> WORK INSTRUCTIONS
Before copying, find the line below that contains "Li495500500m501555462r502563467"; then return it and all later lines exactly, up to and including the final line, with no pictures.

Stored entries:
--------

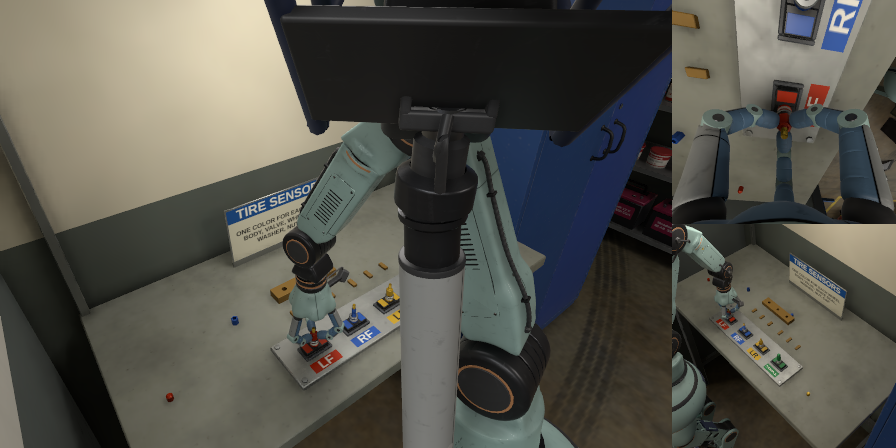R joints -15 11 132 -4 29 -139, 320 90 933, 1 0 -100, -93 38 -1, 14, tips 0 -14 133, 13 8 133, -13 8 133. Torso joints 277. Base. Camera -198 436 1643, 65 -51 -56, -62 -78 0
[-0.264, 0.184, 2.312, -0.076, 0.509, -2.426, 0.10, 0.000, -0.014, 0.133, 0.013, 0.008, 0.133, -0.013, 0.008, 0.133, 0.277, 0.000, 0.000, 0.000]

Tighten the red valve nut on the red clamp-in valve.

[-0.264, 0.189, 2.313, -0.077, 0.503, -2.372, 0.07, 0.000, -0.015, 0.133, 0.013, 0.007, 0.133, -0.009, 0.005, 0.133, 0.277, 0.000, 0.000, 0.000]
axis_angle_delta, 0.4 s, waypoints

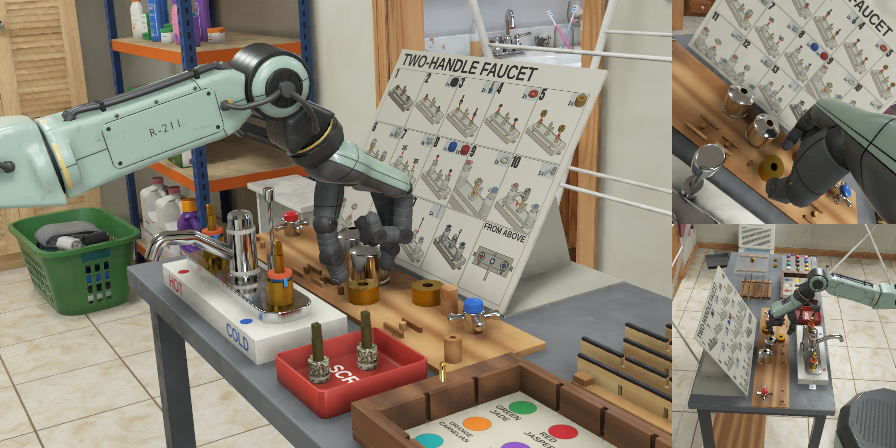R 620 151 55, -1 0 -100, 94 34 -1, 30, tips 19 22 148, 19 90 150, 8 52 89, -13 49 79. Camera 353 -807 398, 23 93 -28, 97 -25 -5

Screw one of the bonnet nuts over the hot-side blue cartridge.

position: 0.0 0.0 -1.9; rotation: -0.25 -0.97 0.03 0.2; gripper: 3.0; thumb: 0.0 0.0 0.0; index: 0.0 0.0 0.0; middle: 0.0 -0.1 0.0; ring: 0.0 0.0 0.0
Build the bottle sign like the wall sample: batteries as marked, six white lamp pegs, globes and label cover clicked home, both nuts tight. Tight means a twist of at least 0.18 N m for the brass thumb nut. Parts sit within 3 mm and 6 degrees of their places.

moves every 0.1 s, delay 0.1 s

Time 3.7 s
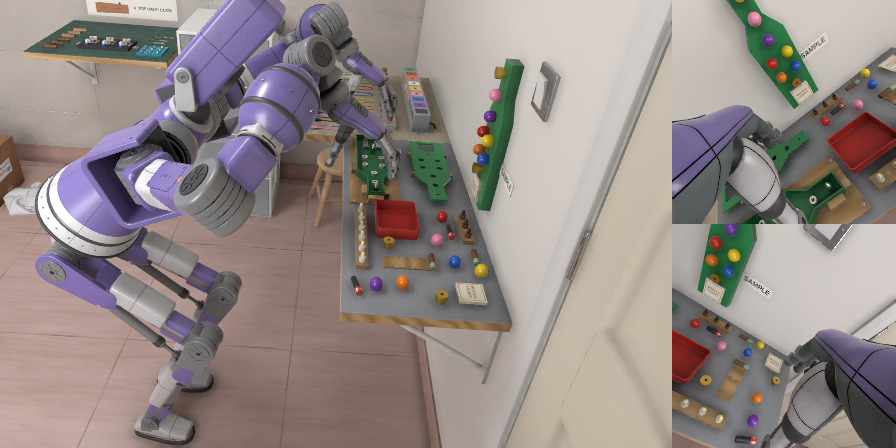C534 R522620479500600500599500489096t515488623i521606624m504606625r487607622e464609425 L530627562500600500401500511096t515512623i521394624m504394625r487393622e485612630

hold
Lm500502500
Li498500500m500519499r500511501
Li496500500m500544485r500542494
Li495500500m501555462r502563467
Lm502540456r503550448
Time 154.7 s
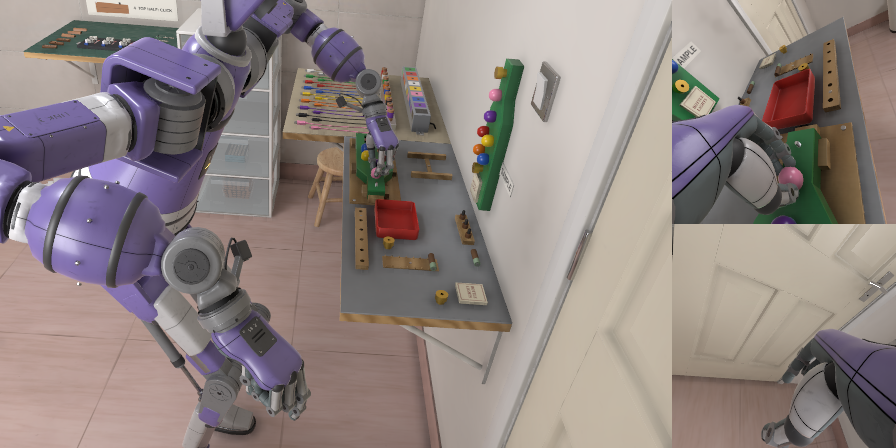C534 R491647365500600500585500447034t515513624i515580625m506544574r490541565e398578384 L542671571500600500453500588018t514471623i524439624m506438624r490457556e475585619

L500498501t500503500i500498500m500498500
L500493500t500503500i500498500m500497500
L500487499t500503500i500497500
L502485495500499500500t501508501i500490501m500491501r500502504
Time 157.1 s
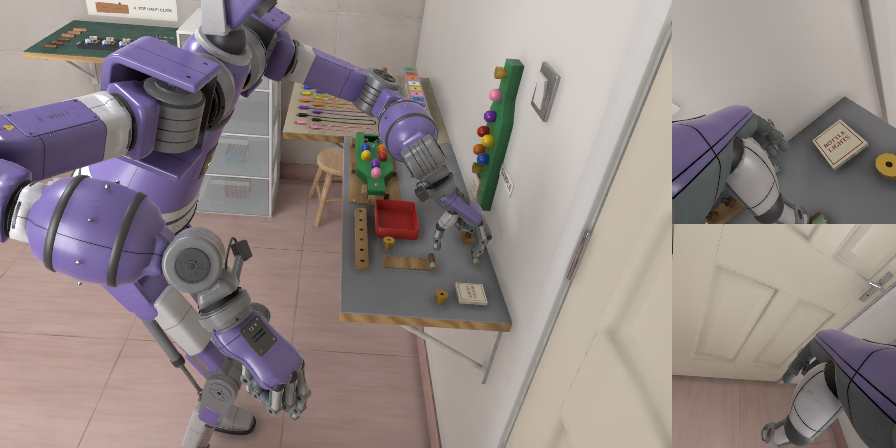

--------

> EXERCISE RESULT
Li495500500m501555462r502563467
Lm502540456r503550448
Time 154.7 s
C534 R491647365500600500585500447034t515513624i515580625m506544574r490541565e398578384 L542671571500600500453500588018t514471623i524439624m506438624r490457556e475585619

L500498501t500503500i500498500m500498500
L500493500t500503500i500498500m500497500
L500487499t500503500i500497500
L502485495500499500500t501508501i500490501m500491501r500502504
Time 157.1 s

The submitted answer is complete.